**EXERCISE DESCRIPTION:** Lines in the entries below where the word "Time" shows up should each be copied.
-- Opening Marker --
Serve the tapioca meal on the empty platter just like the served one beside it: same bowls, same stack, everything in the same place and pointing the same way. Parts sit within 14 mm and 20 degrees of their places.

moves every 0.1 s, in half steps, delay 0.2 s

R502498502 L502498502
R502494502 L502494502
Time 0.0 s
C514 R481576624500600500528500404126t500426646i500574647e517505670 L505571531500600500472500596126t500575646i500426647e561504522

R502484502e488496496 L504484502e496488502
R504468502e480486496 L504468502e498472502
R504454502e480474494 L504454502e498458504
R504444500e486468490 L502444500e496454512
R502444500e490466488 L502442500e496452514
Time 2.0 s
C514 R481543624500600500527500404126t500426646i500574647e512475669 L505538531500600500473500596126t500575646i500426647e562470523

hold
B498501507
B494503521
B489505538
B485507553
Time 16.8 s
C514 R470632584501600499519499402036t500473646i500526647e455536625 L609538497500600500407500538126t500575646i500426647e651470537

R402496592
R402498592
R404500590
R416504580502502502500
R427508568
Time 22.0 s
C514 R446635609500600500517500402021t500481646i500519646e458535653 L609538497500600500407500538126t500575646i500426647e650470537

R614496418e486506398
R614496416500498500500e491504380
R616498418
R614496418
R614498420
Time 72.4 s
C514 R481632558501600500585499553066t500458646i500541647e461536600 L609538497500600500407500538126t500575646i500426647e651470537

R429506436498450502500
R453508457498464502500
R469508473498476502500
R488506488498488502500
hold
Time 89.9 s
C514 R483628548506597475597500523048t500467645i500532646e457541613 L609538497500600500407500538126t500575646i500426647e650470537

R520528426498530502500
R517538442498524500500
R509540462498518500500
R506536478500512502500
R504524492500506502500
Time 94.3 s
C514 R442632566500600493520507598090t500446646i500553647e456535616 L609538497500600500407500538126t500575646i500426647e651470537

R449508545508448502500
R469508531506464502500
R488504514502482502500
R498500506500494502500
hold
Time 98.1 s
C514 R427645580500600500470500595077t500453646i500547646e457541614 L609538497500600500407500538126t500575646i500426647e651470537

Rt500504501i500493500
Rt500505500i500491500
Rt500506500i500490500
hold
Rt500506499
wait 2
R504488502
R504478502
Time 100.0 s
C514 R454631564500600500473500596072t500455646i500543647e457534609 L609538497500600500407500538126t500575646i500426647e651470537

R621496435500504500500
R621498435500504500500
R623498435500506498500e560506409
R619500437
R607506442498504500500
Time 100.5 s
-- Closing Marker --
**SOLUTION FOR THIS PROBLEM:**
Time 0.0 s
Time 2.0 s
Time 16.8 s
Time 22.0 s
Time 72.4 s
Time 89.9 s
Time 94.3 s
Time 98.1 s
Time 100.0 s
Time 100.5 s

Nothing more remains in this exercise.